Я лежу, молчу и думаю:
„Подвох! Покушение на мою чистоту, ни больше ни меньше. Крепись, Егор!“
— Нужно бы мне, видите, письмо послать на родину, — говорит она, и так умоляюще, тихо, робко.
„Э, думаю, чёрт с тобой, изволь!“
Встал, сел к столу, взял бумагу и говорю:
— Проходите сюда, садитесь и диктуйте...
Она проходит, осторожно садится на стул и виновато смотрит на меня.
— Ну-с, кому письмо?
— По Варшавской дороге, в город Свенцяны, Болеславу Кашпуту...
Что писать?.. Говорите...
— Милый мой Болесь... сердце моё... Мой верный возлюбленный... Да сохранит тебя матерь божия!
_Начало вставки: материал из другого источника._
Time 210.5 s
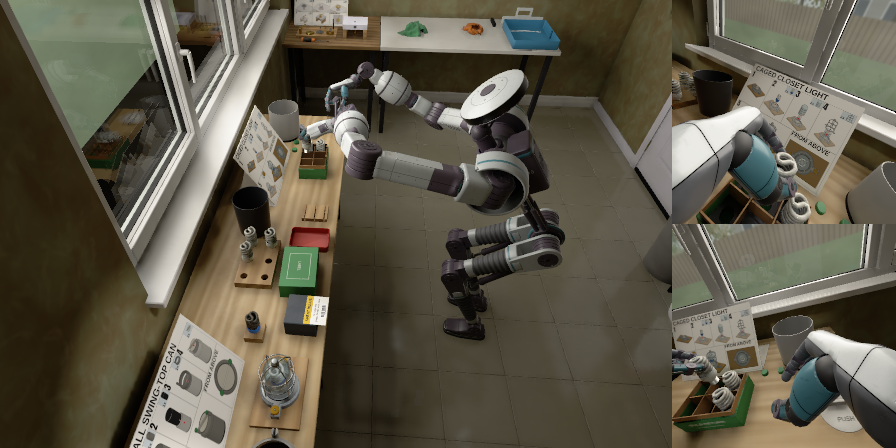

Золотое моё сердце... почему ты так давно не писал своей тоскующей голубке Терезе...
Я чуть-чуть не расхохотался. „Тоскующая голубка“ двенадцати вершков роста, с пудовым кулачищем и с такой чёрной рожей, как будто голубка всю жизнь трубы чистила и ни разу не умывалась! Сдержался кое-как, спрашиваю:
— Он — кто, этот Болесть?
— Болесь, пане студент, — как будто обиделась она на меня за то, что я исковеркал имя. — Он жених мой...
— Жених?!?
— А чего же пан так удивился? Разве ж у меня, у девушки, не может быть жениха?
У нее, у девушки?!
— О, почему же! Всё бывает... А давно он ваш жених?..
— Шестой год...
„Ого-го!“ — думаю я. Ну, написали мы письмо. Такое, я вам скажу, нежное и любовное, что я бы сам, пожалуй, поменялся местом с этим Болесем, если б корреспонденткой была не Тереза, а что-нибудь другое, поменьше её.
— Вот, спасибо вам, пане, за услугу! — говорит мне Тереза, кланяясь. — Может, и я могу вам чем послужить?
— Нет, покорно благодарю!
— А может, у пана рубаха или штаны в дырках?
Чувствую, что этот мастодонт в юбке вогнал меня в краску, и довольно резко заявляю, что не нуждаюсь в её услугах.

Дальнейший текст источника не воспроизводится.